# Proving diag(A) is SPD

Can someone help me with determining if the following statement is true: If A is symmetric positive definite then diag(A) is symmetric positive definite.

What I have done is:

$u^{T}(diag(A))u=\sum_{i=1}^{n} \sum_{j=1}^{n} a_{ij}u_{i}u_{j}=\sum _{i=1}^{n} a_{ii}u_{i}^2 + \sum_{i \neq j}^{n} a_{ij}u_{i}u_{j}$. The last term is equal to 0 because we have a diagonal matrix. The first term is bigger or equal 0 because $a_{ii}>0$ and $u_{i}^2 \geq 0$ So diag(A) is positive semidefinite.

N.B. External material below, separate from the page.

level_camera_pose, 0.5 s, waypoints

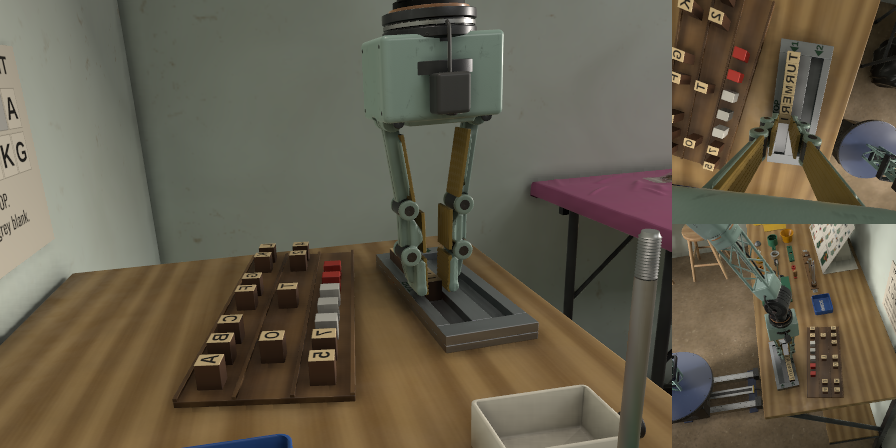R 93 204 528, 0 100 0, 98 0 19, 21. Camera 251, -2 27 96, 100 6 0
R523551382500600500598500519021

• You are missing a justification as to why $a_{ii} \geq 0$ (not $a_{ii}$ > 0). – levap Jan 28 '16 at 10:59
• Because we know that A is symmetric positive definite, so by definiton $u^{T}Au>0$. – Roos Jansen Jan 28 '16 at 11:01
• But why does this imply that $a_{ii} > 0$? You need to choose an appropriate $u$ and use $u^T A u > 0$ to conclude that $a_{ii} > 0$. – levap Jan 28 '16 at 11:05
• Ah yes, I already did. But is the conclusion right? Diag(A) is positive semidefinite, so not positive definite? – Roos Jansen Jan 28 '16 at 11:06
• If $A$ is positive definite, then $\mathrm{diag}(A)$ will be positive definite. If $A$ is positive semidefinite, then $\mathrm{diag}(A)$ will be positive semidefinite. – levap Jan 28 '16 at 11:14

$a_{ii} = e_i^TAe_i >0$ since $A$ is positive definite. Hence $\operatorname{diag}(A)$ is a diagonal matrix with positive diagonal entries. This is clearly positive definite.